The reason behind this choice is that some validator accept multiple types. Object is the only common denominator. If you only accept a sub type (as your example shows), the bean validation implementation must deal with type inconsistency. This is fine in itself but it means type checking is split between the bean validation provider and the constraint implementation. This could lead to inconsistent behaviors.
So far the spec delegates type checking to the implementation.
Oval was very similar to Hibernate Validator last time I checked and has extensions to do programming by contract.
Programming by contract is beyond the scope of the 303 specification mandate, but we are seriously thinking providing extension points in the spec to allow application frameworks that can intercept operations (whether it be a full fledge AOP solution or an interceptor based solution) to plug the JSR 303 core functionalities.
If you want this integrated in Java EE 6, you better start emailing and lobbying the expert group soon :)
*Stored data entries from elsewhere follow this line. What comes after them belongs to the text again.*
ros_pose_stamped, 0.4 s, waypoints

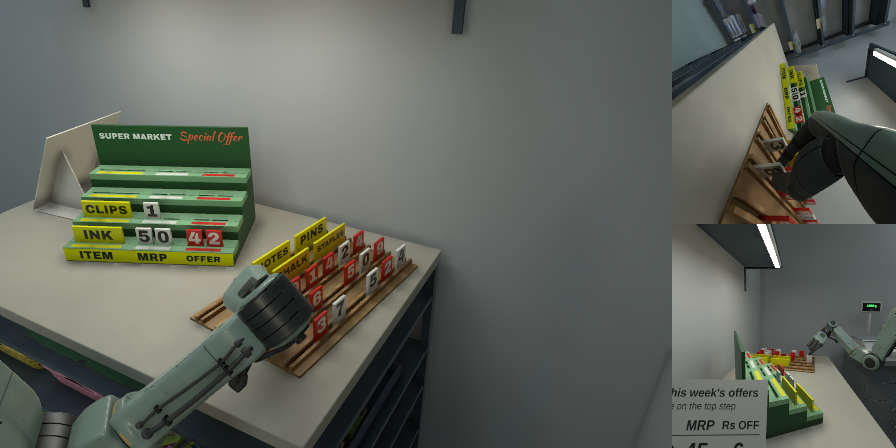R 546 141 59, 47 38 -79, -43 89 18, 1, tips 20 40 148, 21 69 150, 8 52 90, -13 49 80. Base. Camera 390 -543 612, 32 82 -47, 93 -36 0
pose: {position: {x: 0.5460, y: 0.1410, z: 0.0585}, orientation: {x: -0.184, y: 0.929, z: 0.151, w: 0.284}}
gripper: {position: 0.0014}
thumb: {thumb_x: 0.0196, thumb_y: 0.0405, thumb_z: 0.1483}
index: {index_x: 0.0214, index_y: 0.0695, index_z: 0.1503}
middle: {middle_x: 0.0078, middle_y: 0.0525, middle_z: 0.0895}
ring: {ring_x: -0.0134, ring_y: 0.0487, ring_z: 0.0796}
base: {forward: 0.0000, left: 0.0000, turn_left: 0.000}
I agree with you Stephane, the email solution is not very practical. Let me think about it and find a solution.
If you find more then one annotation in the class, collect all fields and pass as a Array to the constraint. Let's try:
@MyCustomValidation public class Bean { @Before private Date before1; @Before private Date before2; @AfterBefore private Date afterBefore; ... } public class CustomConstraint implements Constraint<MyCustomValidation>, StandardConstraint { public boolean isValid(@Before Objet v1, @AfterBefore Object v2) { ... Date[] befores = (Date[]) v1; ... Date[] after = (Date) v2; ... } public StandardConstraintDescriptor getStandardConstraints() { return new StandardConstraintDescriptor() { public Class<Annotation>[] getFields() { return Arrays.asList(Before.class, AfterBefore.class).toArray(); } }; } }Possible?
But it still delegates. Just add a open type generic to the interface:
public interface Constraint<A extends Annotation, T> { void initialize(A constraintAnnotation); boolean isValid(T... values); } public class AfterCurrentDate implements Constraint<After, Date> { public boolean isValid(Date date) { return date == null || date.after(new Date()); } }IMHO programming by contract is subject of JSR 305.
Keep us posted :D
The forum has been opened. No more excuse.
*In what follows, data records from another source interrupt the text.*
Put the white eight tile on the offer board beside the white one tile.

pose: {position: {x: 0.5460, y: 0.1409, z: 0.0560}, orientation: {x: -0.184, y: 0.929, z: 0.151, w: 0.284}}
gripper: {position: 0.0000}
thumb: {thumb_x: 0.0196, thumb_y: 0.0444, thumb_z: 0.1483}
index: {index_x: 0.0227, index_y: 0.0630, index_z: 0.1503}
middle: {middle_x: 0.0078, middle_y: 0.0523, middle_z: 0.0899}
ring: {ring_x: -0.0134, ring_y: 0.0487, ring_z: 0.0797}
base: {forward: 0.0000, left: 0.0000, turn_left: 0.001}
Not sure I quite follow your reasoning. Let's follow up on the forum
What I am missing is the possibility to validate an object differently, depending on the current . I.e, an account object must be validate differently, if I want to create a new account, or if I want to change that account. So I am not talking about simple syntactic validations but validations depending on the state of the object or some other circumstance.